Человека, стоявшего на обочине в высокой траве он заметил не сразу, а заметив, не обратил на него внимания. Обычный ветхозаветный дед из тех, что доживали свой век в богом и людьми забытых деревнях. Ююка наметанным глазом сразу же углядел, что у ног старика не лежало ни ящика, ни мешка, ни чемодана, а это вне всякого сомнения означало, что не ехал он ни торговать на букашинском рынке, ни в отъезд к детям ли внукам, а купить себе что-нибудь мелкое по хозяйству, а, может, на почту или в поликлинику. Значит, сделал вывод Ююка, взять с него было нечего. Поэтому он и не подумал притормозить и проехал мимо, игнорируя призывные взмахи рукой и оклики.

До какой же степени Ююка был удивлен, когда неожи-данно для себя обнаружил, что автомобиль его стоит на месте, дверца – открыты, а старичок, кряхтя и отфыркиваясь, взбирается в кабину, интенсивно помогая себе толстым суковатым посохом. Самое удивительное, что при виде этого Ююка не сделал и малейшей попытки протестовать, напротив, ему даже захотелось подвезти старичка.

– До Букашина, – предупредил он.

– Подходит, милай, – согласился старичок.

– Трояк, – нахально заявил Ююка.

– Уговорились.

Издав грозный рык, машина, волочившая за собой две цистерны, резво бросилась в путь, спасаясь от надвигающейся сплошной пелены дождя. В скором времени даже дворники не спасали от потоков воды, обрушивавшихся с небесных хлябей. Некоторое время ехали молча. Все это время старик юлой вертелся на месте, пытаясь разглядеть подробности расстилавшегося вокруг ландшафта. Потом он обратился к Ююке.

– А скажи-ка мне, мил-человек, – спросил он, задумчиво накручивая бороду вокруг пальца, – скажи-ка, тут у вас ничего, часом, не… случалось?

– Чего? – переспросил Ююка.

– Ну… – старик сделал неопределенный жест руками. – Такого… Странного.

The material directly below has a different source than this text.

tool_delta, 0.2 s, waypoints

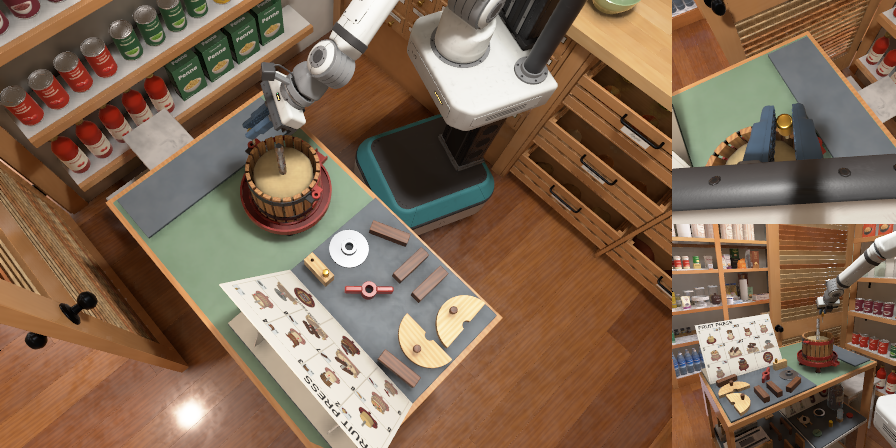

Ююка скосил на него глаза. Старичок и сам казался странноватым. Одет он был в белую суконную поддевку, перепоясанную веревочкой, в груботканном пальто ли, плаще, неожиданно вызывавшем в памяти стародавние, ветхозаветные понятия, такие, как «зипун», «шушун», а, может быть, даже «армяк». Стариковская борода лопатой росла до пояса, волосы, не стриженные, должно быть, с самой отмены крепостного права, росли привольной сивой гривой, но взгляд светло-синих, с прищуром глаз был неожиданно молодым и пристальным.

– Нич-чего такого, – меланхолично позевывая, сказал Ююка. И неожиданно бойко заговорил: – На танцах в клубе хлопцы подрались на той неделе. Ваське башку поленом проломили. Нечипорук коз с фермы таскал – попался, как фраер. От Игнашкиной Настасьи Мартемьяныч тягу дал. Поехал в город за батарейками – и пропал! Дочка нашего головы пол своей половы в синий цвет выкрасила и ходит, гремя цепями, бабы грят, умора…

– Н-ну-ну… – пробормотал старичок.

У ног его неожиданно зашевелился и запрыгал мешок.

– Да не крутись ты, дура! – рявкнул Ююка, энергично пиная мешок.

– А… чегой-то ты там, мил-человек, держишь? – с опаской осведомился старичок, поднимая ноги в ветхих онучах.

– Это так… ничего… – буркнул Ююка. Но неожиданно ему захотелось рассказать старику абсолютно обо всех и обо всем. – Петух там, папаня, – затараторил он. – Белый петух, здоровый. Мой петух. Купил я его… Нет, купил! Вот-те-крест, купил…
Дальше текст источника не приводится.